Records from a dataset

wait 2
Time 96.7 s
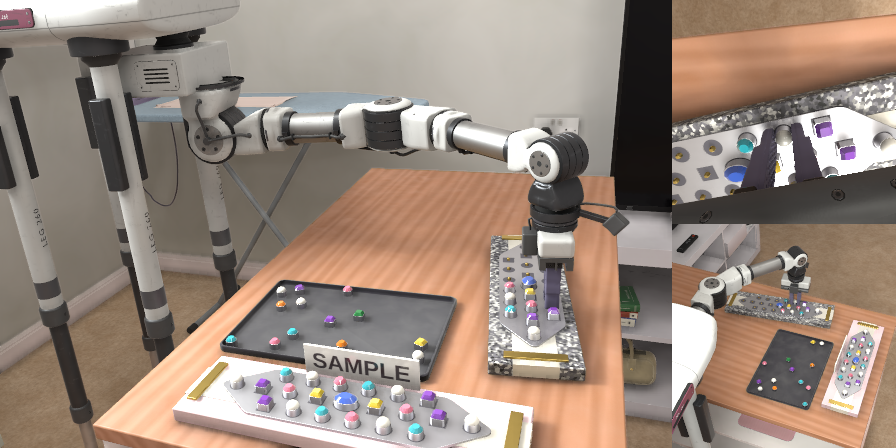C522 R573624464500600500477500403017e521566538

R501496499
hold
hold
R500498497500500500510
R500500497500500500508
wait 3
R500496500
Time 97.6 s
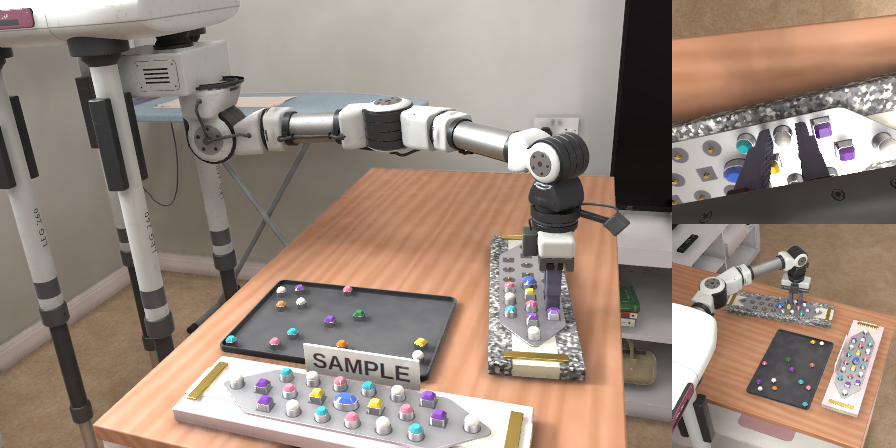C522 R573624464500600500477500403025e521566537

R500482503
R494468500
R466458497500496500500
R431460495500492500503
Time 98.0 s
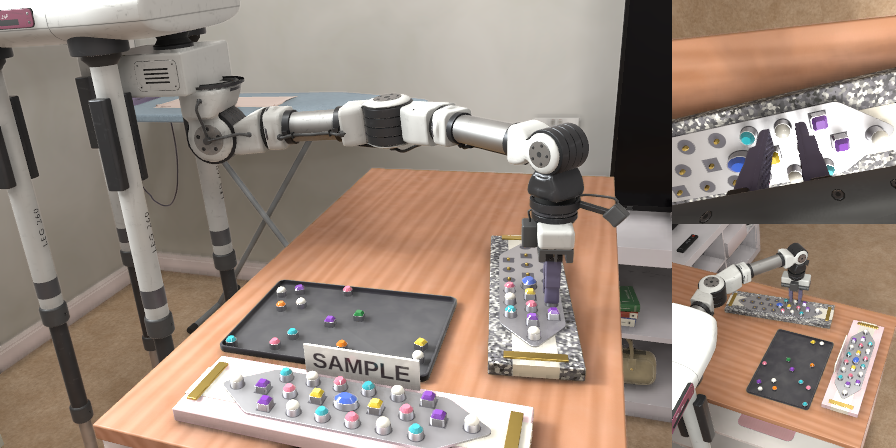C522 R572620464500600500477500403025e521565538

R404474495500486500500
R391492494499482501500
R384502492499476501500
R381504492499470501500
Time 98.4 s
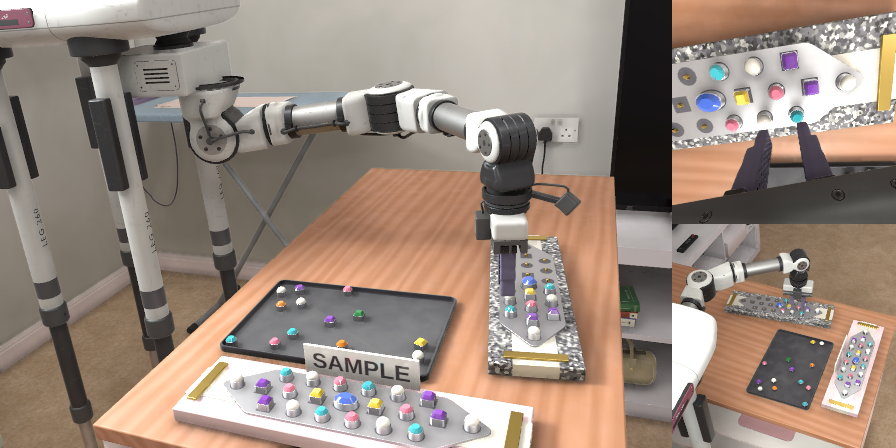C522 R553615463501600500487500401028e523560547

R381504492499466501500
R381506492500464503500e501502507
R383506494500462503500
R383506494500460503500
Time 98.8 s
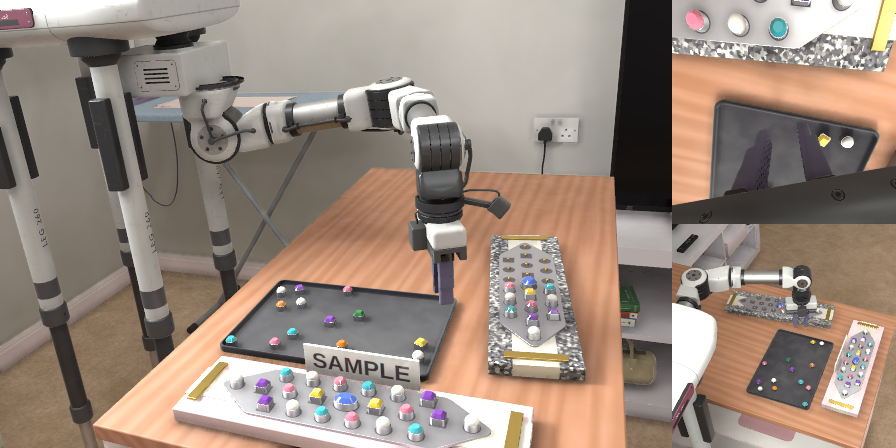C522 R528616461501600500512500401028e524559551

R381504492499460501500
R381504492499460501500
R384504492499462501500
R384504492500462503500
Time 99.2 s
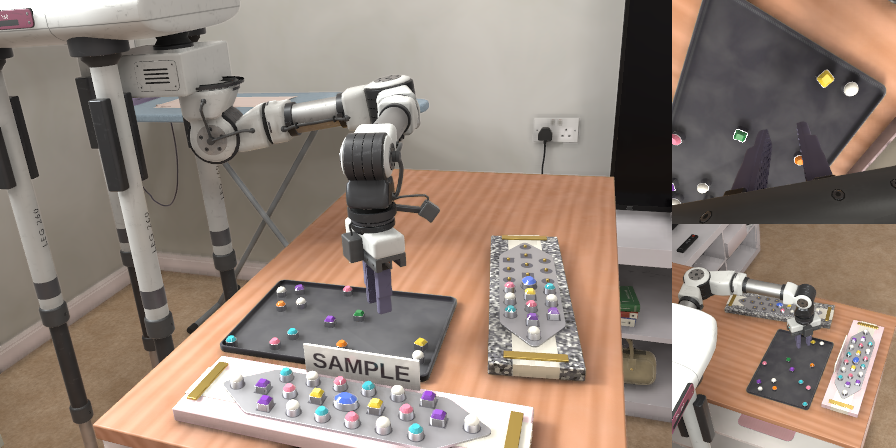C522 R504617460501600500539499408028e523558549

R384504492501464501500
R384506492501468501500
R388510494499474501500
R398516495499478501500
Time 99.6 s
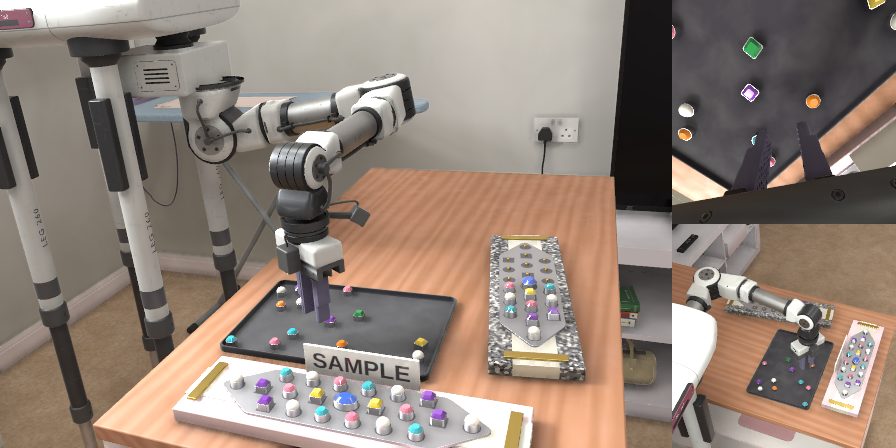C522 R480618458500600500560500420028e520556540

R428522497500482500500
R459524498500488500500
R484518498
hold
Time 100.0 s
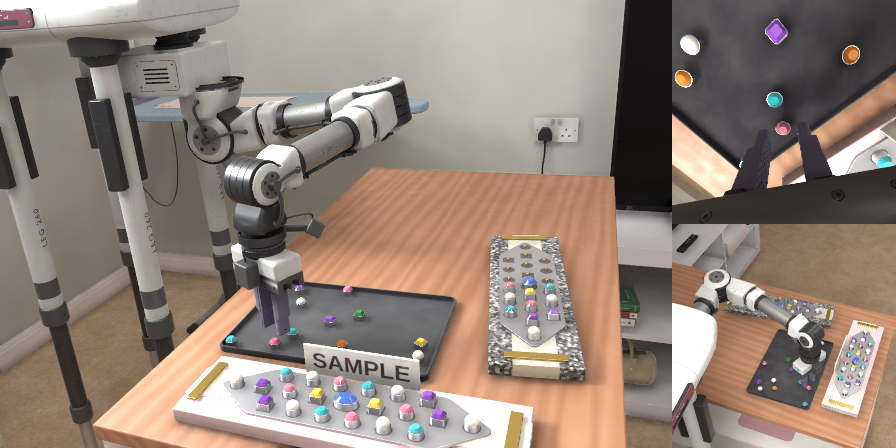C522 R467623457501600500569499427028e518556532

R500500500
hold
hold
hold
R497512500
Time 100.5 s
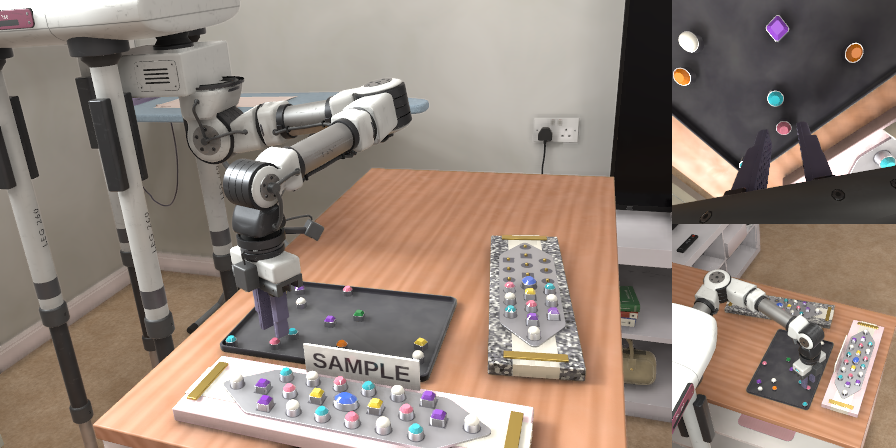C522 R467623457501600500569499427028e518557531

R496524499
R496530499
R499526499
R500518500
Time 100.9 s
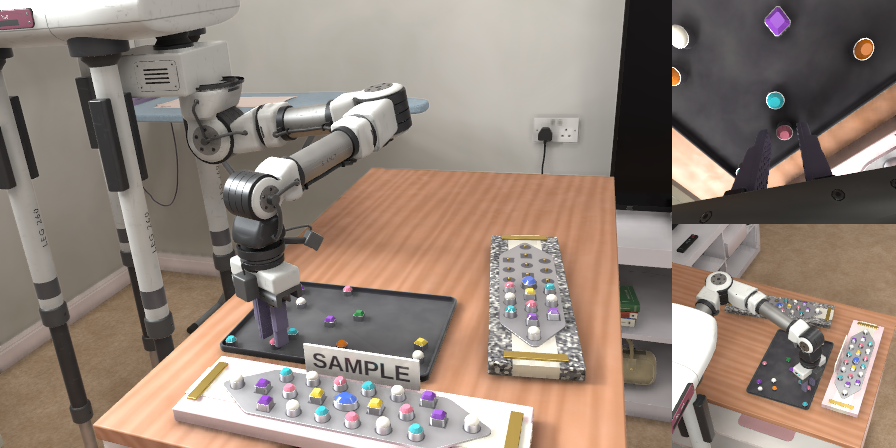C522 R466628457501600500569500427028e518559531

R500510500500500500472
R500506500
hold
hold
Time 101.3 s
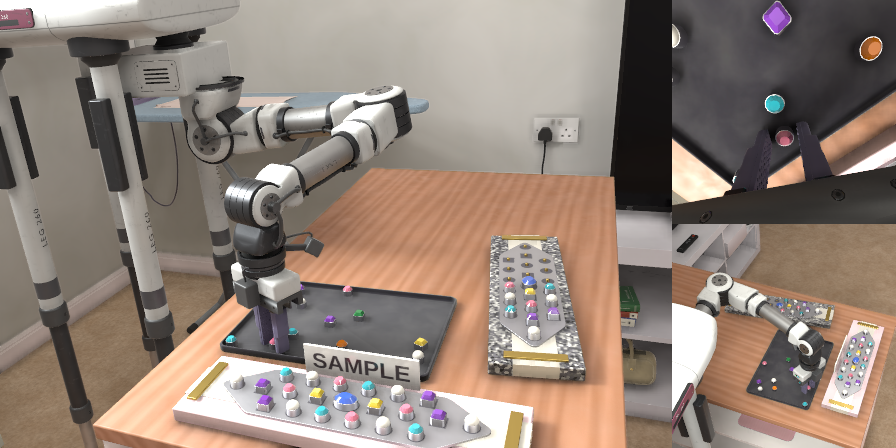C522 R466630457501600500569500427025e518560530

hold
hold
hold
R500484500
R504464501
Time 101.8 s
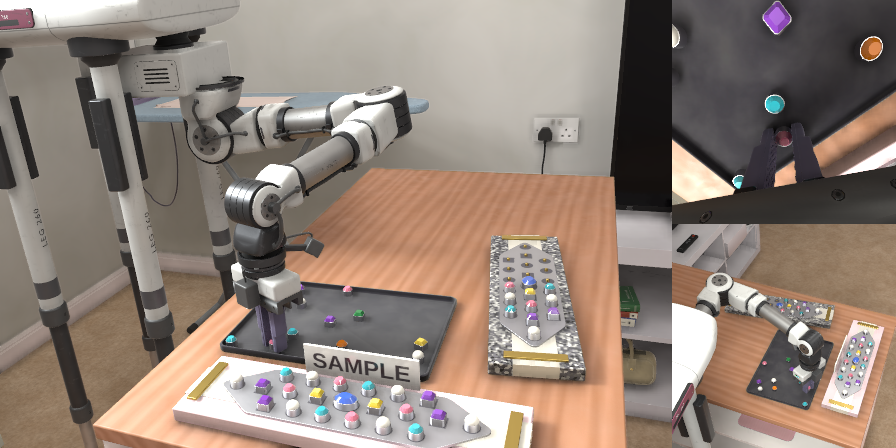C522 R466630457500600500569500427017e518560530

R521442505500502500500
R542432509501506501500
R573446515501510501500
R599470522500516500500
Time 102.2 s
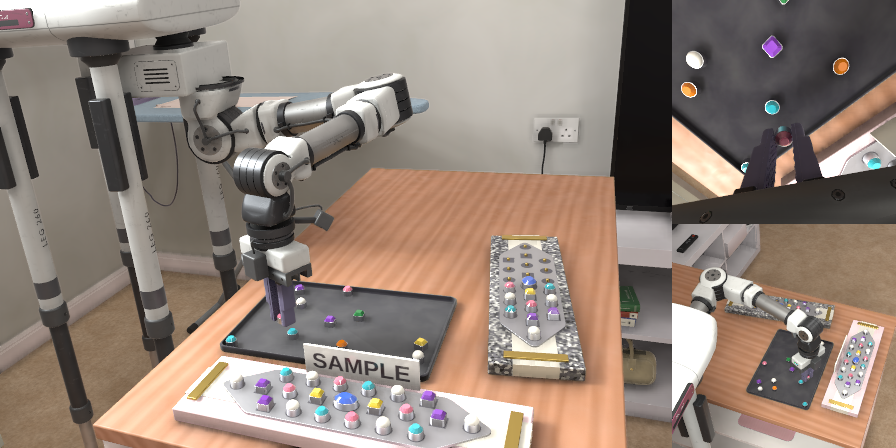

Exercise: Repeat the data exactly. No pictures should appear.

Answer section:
wait 2
Time 96.7 s
C522 R573624464500600500477500403017e521566538

R501496499
hold
hold
R500498497500500500510
R500500497500500500508
wait 3
R500496500
Time 97.6 s
C522 R573624464500600500477500403025e521566537

R500482503
R494468500
R466458497500496500500
R431460495500492500503
Time 98.0 s
C522 R572620464500600500477500403025e521565538

R404474495500486500500
R391492494499482501500
R384502492499476501500
R381504492499470501500
Time 98.4 s
C522 R553615463501600500487500401028e523560547

R381504492499466501500
R381506492500464503500e501502507
R383506494500462503500
R383506494500460503500
Time 98.8 s
C522 R528616461501600500512500401028e524559551

R381504492499460501500
R381504492499460501500
R384504492499462501500
R384504492500462503500
Time 99.2 s
C522 R504617460501600500539499408028e523558549

R384504492501464501500
R384506492501468501500
R388510494499474501500
R398516495499478501500
Time 99.6 s
C522 R480618458500600500560500420028e520556540

R428522497500482500500
R459524498500488500500
R484518498
hold
Time 100.0 s
C522 R467623457501600500569499427028e518556532

R500500500
hold
hold
hold
R497512500
Time 100.5 s
C522 R467623457501600500569499427028e518557531

R496524499
R496530499
R499526499
R500518500
Time 100.9 s
C522 R466628457501600500569500427028e518559531

R500510500500500500472
R500506500
hold
hold
Time 101.3 s
C522 R466630457501600500569500427025e518560530

hold
hold
hold
R500484500
R504464501
Time 101.8 s
C522 R466630457500600500569500427017e518560530

R521442505500502500500
R542432509501506501500
R573446515501510501500
R599470522500516500500
Time 102.2 s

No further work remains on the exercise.